Guilt. You may regret or feel guilty about things you did or didn’t say or do. You may also feel guilty about certain feelings (e.g. feeling relieved when the person died after a long, difficult illness). After a death, you may even feel guilty for not doing something to prevent the death, even if there was nothing more you could have done.
Anger. Even if the loss was nobody’s fault, you may feel angry and resentful. If you lost a loved one, you may be angry with yourself, God, the doctors, or even the person who died for abandoning you. You may feel the need to blame someone for the injustice that was done to you.
Fear. A significant loss can trigger a host of worries and fears. You may feel anxious, helpless, or insecure. You may even have panic attacks. The death of a loved one can trigger fears about your own mortality, of facing life without that person, or the responsibilities you now face alone.

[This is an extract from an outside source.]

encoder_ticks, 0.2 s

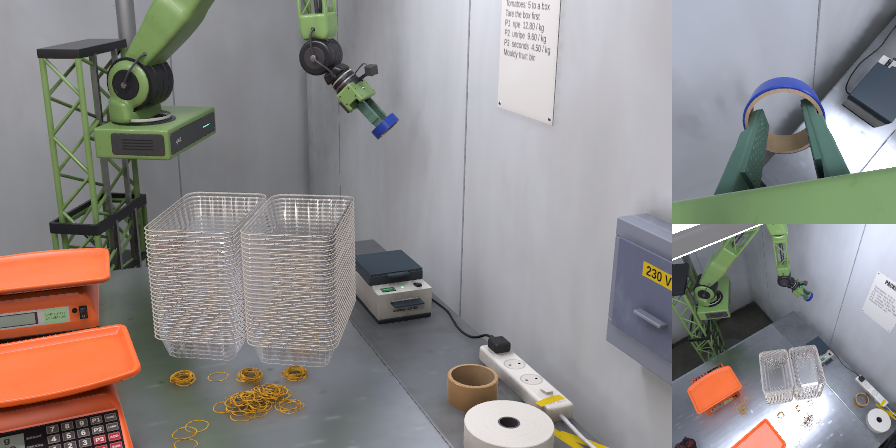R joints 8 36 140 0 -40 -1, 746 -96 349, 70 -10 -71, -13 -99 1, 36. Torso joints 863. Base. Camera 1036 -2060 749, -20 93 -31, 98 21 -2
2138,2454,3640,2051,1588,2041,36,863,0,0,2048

Physical symptoms of grief
We often think of grief as a strictly emotional process, but grief often involves physical problems, including:
- Fatigue
- Nausea
- Lowered immunity
- Weight loss or weight gain
- Aches and pains
- Insomnia
Seek support for grief and loss
The pain of grief can often cause you to want to withdraw from others and retreat into your shell. But having the face-to-face support of other people is vital to healing from loss. Even if you're not comfortable talking about your feelings under normal circumstances, it’s important to express them when you’re grieving. While sharing your loss can make the burden of grief easier to carry, that doesn’t mean that every time you in teract with friends and family, you need to talk about your loss. Comfort can also come from just being around others who care about you. The key is not to isolate yourself.
Turn to friends and family members.Now is the time to lean on the people who care about you, even if you take pride in being strong and self-sufficient. Rather than avoiding them, draw friends and loved ones close, spend time together face to face, and accept the assistance that’s offered. Often, people want to help but don’t know how, so tell them what you need—whether it’s a shoulder to cry on, help with funeral arrangements, or just someone to hang out with. If you don’t feel you have anyone you can regularly connect with in person, it’s never too late to
build new friendships.
Accept that many people feel awkward when trying to comfort someone who’s grieving. Grief can be a confusing, sometimes frightening emotion for many people, especially if they haven’t experienced a similar loss themselves. They may feel unsure about how to comfort you and end up saying or doing the wrong things. But don’t use that as an excuse to retreat into your shell and avoid social contact. If a friend or loved one reaches out to you, it’s because they care.
Draw comfort from your faith. If you follow a religious tradition, embrace the comfort its mourning rituals can provide. Spiritual activities that are meaningful to you—such as praying, meditating, or going to church—can offer solace. If you’re questioning your faith in the wake of the loss, talk to a clergy member or others in your religious community.
Join a support group. Grief can feel very lonely, even when you have loved ones around. Sharing your sorrow with others who have experienced similar losses can help. To find a bereavement support group in your area, contact local hospitals, hospices, funeral homes, and counseling centers, or see the Resources section below.
Talk to a therapist or grief counselor. If your grief feels like too much to bear,
find a mental health professional with experience in grief counseling. An experienced therapist can help you work through intense emotions and overcome obstacles to your grieving.